Among responders, MRD negativity was achieved by MFC in 83% (2.4 mg) and 100% (7.2 mg and 15 mg). By NGS-based assay, MRD negativity with the threshold of 10^-4 and 10^-6 was achieved in 92% and 60% of evaluable CR pts, respectively.

At data cutoff, 14 pts remained on tx; 11 discontinued tx while in CR, of whom 8 proceeded to allogeneic stem cell transplantation and 1 to donor lymphocyte infusion. Among responders (n=28), with a median follow-up of 6.2 mo, median duration of response had not been reached. Only 3 pts experienced relapse, all at 2.4 mg (2 within 3 mo and 1 after 6 mo; 2 were CD19-negative). In these 3 pts who experienced relapse, best MRD status while in CR was as follows: positive by MFC at 10^-4, negative by ClonoSeq at 10^-4, and negative by ClonoSeq at 10^-5. Notably, no relapses have been observed to date in 12 pts who achieved MRD negativity at 10^-6.

Dose-limiting toxicities were observed in 1 pt (TD 2.4 mg; SUD 0.09/0.27/1.0 mg) with grade (G) 4 thrombocytopenia and G3 ALT/AST elevation and 1 pt (TD 15 mg; SUD 0.27/1.0/2.4 mg) with G4 thrombocytopenia; both resolved and the pts continued planned TD. G3+ related tx-emergent adverse events (AEs) were reported in 9 (21%) pts; 4 fatal infections were reported during C1, none considered related to surovatamig. With optimized SUD (0.09/0.27/1.0 mg, n=23), G2+ CRS events occurred in 9% and no G2+ ICANS events were observed.
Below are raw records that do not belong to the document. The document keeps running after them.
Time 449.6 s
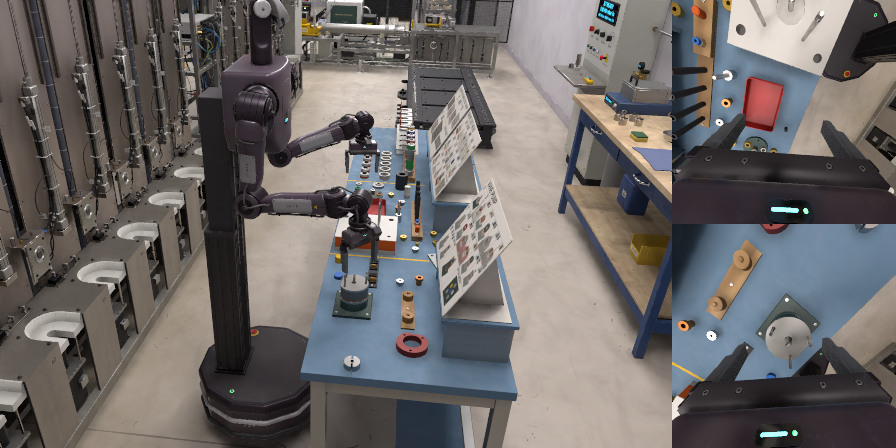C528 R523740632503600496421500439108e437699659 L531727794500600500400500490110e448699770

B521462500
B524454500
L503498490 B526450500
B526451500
Following TD administration (n=36), no G3+ CRS events were reported and a G3+ ICANS event was observed in 1 pt (G3, TD 7.2 mg).
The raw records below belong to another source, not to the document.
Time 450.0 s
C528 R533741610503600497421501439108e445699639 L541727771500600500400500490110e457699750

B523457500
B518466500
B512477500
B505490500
Plasma cytokine peak levels were highest after D1 dose, which was dose-dependent. Cytokine production was substantially lower after subsequent doses (D4, D8, and D15) across different SUD and TD. Exposure–response analysis (n=34) showed a positive correlation between increased drug exposure (C_avg) and higher ORR.
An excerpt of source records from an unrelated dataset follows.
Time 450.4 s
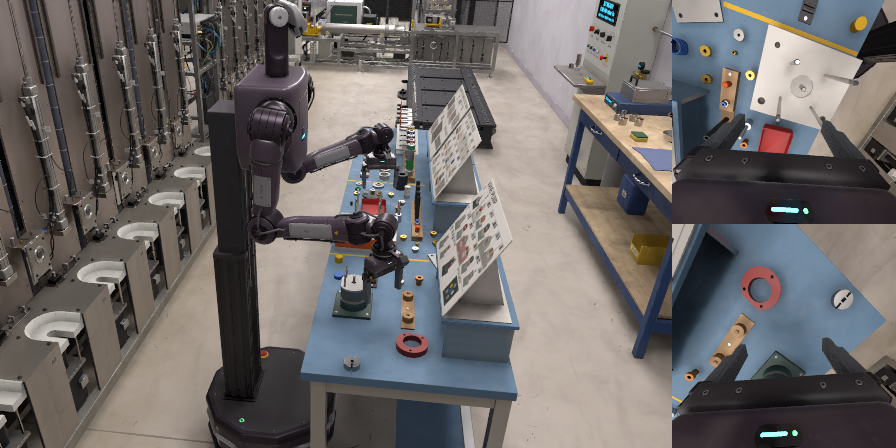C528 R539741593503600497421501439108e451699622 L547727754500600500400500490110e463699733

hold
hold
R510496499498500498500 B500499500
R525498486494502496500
Surovatamig up to a TD of 15 mg is well tolerated in pts with R/R B-ALL. SUD 0.09/0.27/1.0 mg mitigates the incidence and severity of CRS and ICANS. The 15-mg TD showed the highest efficacy, including in pts with prior CD19-targeted therapy and with EMD. These results will guide dose selection for SYRUS Part B (dose optimization) and Part C (efficacy expansion).